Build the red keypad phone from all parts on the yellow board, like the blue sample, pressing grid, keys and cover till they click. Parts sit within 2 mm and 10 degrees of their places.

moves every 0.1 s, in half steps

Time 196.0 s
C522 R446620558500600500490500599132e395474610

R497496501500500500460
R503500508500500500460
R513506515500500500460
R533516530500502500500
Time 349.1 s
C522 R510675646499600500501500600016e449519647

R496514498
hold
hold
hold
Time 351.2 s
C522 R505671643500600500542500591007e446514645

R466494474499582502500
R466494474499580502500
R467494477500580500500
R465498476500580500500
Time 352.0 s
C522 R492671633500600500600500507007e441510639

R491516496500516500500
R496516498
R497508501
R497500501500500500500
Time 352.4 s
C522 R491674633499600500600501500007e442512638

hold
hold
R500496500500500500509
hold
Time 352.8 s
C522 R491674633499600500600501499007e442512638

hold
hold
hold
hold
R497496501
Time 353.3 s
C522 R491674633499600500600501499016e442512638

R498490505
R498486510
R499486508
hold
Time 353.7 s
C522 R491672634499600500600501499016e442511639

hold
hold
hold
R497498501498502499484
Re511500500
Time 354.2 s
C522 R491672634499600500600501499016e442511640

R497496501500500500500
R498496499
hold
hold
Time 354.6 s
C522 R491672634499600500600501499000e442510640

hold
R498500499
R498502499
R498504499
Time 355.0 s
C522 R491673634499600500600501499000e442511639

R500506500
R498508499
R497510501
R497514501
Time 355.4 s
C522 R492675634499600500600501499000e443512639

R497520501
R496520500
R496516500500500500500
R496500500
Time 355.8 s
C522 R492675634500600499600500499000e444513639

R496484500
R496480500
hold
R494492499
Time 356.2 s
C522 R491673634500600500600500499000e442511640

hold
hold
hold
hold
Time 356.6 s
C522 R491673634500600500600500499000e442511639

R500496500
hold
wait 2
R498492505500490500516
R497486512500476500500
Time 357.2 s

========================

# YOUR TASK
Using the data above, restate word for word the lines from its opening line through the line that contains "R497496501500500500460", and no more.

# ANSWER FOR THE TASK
Build the red keypad phone from all parts on the yellow board, like the blue sample, pressing grid, keys and cover till they click. Parts sit within 2 mm and 10 degrees of their places.

moves every 0.1 s, in half steps

Time 196.0 s
C522 R446620558500600500490500599132e395474610

R497496501500500500460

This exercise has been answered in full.